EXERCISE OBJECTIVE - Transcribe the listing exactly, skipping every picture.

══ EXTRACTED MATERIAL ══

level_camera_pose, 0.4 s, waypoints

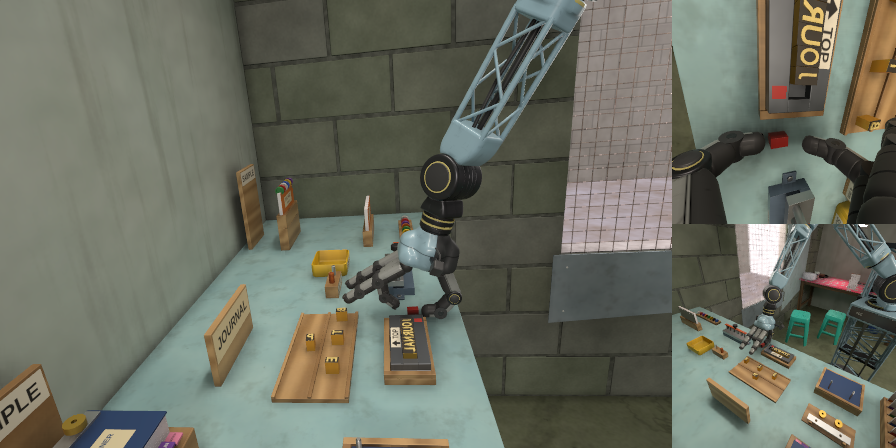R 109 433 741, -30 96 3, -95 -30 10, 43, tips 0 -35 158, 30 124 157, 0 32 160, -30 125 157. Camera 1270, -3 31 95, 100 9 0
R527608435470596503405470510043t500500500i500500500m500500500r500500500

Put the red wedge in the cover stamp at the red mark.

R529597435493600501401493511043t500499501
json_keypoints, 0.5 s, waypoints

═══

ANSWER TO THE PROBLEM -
level_camera_pose, 0.4 s, waypoints

R 109 433 741, -30 96 3, -95 -30 10, 43, tips 0 -35 158, 30 124 157, 0 32 160, -30 125 157. Camera 1270, -3 31 95, 100 9 0
R527608435470596503405470510043t500500500i500500500m500500500r500500500

Put the red wedge in the cover stamp at the red mark.

R529597435493600501401493511043t500499501
json_keypoints, 0.5 s, waypoints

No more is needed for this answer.